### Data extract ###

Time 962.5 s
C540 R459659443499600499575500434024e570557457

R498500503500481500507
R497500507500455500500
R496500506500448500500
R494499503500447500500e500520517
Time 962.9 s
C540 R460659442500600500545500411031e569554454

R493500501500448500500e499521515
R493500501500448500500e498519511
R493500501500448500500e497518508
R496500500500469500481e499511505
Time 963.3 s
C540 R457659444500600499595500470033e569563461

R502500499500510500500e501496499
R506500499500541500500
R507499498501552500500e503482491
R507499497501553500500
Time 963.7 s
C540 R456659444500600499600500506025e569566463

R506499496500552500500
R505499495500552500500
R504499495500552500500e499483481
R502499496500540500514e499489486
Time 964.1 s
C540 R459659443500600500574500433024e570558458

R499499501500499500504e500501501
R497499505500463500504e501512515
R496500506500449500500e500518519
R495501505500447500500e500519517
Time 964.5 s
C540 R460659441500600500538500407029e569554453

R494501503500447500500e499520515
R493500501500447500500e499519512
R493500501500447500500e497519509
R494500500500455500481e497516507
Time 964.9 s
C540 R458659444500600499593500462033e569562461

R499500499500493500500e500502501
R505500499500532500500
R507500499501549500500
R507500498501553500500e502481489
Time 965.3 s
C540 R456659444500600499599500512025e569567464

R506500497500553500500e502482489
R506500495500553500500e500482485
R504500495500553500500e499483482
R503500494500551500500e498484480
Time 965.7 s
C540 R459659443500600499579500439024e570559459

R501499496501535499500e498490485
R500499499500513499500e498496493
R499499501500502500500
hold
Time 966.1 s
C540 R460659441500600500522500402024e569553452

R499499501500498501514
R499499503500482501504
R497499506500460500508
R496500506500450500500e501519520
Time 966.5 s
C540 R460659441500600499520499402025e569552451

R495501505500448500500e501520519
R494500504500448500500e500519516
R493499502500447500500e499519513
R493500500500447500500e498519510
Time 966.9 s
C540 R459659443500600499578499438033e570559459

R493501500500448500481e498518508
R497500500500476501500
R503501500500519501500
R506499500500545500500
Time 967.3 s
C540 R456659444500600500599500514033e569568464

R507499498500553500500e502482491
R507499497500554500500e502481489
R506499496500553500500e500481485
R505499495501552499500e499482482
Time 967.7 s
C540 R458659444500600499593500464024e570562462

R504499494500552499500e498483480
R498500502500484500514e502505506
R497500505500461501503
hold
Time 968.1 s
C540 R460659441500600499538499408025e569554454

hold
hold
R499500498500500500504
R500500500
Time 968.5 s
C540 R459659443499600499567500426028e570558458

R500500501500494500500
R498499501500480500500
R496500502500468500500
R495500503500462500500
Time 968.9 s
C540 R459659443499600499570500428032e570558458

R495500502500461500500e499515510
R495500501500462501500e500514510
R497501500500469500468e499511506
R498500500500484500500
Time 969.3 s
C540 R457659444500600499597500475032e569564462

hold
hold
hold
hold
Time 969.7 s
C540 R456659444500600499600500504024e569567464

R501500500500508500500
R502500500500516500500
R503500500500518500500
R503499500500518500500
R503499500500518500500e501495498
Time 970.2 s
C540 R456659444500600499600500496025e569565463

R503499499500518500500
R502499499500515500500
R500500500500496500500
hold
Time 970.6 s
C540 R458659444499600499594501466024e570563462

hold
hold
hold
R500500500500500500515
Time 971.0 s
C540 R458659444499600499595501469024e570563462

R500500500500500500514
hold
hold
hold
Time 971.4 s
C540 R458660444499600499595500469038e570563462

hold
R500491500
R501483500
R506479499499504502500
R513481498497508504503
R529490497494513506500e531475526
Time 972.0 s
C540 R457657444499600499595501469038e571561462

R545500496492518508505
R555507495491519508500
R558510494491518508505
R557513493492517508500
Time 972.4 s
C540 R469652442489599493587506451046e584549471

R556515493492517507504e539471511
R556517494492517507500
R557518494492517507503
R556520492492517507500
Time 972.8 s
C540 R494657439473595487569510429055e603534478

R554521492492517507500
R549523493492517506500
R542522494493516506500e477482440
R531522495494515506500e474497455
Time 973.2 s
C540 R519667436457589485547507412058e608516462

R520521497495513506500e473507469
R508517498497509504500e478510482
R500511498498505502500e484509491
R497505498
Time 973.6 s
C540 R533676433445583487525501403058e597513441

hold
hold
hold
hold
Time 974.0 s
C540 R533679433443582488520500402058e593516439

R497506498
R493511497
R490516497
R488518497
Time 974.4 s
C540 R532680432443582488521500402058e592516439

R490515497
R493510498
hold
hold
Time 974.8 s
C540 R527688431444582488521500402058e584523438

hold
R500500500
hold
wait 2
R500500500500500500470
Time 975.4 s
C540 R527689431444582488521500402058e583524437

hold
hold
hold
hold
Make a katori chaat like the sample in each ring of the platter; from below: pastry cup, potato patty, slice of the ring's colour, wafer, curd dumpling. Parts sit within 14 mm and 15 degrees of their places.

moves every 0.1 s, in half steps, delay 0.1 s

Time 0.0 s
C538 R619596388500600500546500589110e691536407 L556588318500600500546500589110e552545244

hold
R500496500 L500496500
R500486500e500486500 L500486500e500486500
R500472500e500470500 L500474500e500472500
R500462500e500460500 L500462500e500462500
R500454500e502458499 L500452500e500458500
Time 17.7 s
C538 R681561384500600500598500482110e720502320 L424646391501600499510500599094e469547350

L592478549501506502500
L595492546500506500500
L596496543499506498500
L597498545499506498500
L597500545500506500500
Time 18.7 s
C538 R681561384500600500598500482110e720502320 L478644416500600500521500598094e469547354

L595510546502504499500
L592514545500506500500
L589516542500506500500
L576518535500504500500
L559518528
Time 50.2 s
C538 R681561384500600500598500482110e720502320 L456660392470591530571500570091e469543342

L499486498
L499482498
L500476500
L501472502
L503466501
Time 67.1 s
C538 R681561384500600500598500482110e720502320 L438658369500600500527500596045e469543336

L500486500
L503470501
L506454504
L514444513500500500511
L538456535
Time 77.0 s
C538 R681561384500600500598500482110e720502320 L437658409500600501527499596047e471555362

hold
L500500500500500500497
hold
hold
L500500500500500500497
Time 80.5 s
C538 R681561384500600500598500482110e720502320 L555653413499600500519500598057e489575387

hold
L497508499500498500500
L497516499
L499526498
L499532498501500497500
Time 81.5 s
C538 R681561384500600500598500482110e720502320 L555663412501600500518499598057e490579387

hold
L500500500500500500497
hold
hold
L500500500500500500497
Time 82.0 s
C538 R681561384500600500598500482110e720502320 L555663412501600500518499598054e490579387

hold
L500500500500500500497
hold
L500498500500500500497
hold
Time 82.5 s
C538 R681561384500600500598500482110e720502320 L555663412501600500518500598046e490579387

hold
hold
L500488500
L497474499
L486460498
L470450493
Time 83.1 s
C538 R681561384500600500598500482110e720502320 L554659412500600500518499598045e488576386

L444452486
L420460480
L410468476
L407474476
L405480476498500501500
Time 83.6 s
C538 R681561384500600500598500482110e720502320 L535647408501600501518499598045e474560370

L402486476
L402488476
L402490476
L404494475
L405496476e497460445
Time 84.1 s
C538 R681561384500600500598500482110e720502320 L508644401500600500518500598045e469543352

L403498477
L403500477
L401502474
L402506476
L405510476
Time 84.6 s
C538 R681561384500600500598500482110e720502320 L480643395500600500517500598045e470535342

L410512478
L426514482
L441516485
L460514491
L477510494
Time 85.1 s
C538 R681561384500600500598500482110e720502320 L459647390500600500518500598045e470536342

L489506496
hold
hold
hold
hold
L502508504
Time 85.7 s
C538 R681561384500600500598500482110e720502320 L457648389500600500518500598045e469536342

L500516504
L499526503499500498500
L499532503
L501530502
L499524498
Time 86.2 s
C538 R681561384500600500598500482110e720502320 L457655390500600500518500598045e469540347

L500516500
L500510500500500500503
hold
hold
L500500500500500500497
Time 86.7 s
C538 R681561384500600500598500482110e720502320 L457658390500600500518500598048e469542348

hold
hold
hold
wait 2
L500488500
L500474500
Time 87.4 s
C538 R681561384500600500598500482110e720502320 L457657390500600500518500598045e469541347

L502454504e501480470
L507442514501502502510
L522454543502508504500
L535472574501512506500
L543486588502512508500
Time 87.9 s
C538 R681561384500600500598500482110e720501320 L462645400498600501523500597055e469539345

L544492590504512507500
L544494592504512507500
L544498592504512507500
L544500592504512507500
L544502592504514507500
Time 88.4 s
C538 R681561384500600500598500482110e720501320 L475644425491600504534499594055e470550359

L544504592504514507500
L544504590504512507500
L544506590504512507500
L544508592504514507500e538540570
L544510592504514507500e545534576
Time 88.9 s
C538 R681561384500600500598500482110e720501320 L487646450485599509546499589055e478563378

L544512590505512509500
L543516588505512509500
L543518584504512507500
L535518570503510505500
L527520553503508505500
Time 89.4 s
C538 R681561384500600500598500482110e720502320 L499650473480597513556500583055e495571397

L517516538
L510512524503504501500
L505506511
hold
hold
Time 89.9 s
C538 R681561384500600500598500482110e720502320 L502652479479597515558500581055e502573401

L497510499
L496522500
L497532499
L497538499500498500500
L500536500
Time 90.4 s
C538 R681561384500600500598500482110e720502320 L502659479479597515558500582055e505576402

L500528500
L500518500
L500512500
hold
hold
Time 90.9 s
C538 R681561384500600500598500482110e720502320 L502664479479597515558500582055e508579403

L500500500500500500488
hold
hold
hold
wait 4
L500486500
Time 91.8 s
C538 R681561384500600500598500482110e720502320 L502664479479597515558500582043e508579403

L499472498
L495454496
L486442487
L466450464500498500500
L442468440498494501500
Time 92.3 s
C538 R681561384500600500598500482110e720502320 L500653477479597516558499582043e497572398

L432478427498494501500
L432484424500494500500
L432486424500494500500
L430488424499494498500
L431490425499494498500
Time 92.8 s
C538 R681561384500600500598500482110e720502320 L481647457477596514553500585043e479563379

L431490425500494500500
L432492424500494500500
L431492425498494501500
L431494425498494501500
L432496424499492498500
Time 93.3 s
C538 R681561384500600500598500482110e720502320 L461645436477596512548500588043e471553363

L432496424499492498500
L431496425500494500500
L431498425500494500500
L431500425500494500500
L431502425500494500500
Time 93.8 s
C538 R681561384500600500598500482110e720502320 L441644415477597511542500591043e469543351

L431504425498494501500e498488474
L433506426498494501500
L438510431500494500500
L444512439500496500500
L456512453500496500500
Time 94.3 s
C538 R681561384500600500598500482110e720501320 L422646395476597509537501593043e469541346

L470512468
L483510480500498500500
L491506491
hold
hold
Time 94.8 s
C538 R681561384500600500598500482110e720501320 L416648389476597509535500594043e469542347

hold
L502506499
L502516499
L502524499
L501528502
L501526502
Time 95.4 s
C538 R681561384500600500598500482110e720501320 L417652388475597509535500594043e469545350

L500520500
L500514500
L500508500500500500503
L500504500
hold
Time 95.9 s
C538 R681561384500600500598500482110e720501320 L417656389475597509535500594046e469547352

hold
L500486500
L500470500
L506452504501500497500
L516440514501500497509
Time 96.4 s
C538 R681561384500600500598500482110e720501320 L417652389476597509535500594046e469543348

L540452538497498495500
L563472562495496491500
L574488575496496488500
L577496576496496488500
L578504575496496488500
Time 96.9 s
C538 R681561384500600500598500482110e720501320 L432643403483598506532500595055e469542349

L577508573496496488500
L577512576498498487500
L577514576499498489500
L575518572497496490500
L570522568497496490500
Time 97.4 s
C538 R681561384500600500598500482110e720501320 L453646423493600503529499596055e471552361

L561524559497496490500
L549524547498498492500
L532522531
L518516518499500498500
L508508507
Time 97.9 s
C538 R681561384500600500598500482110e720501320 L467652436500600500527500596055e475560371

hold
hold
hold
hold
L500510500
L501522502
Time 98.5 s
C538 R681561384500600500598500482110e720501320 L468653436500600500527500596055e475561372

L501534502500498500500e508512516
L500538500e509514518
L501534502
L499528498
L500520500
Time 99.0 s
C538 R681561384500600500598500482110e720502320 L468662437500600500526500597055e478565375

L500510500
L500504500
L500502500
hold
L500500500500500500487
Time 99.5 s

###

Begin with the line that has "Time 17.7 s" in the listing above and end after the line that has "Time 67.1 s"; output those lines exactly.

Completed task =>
Time 17.7 s
C538 R681561384500600500598500482110e720502320 L424646391501600499510500599094e469547350

L592478549501506502500
L595492546500506500500
L596496543499506498500
L597498545499506498500
L597500545500506500500
Time 18.7 s
C538 R681561384500600500598500482110e720502320 L478644416500600500521500598094e469547354

L595510546502504499500
L592514545500506500500
L589516542500506500500
L576518535500504500500
L559518528
Time 50.2 s
C538 R681561384500600500598500482110e720502320 L456660392470591530571500570091e469543342

L499486498
L499482498
L500476500
L501472502
L503466501
Time 67.1 s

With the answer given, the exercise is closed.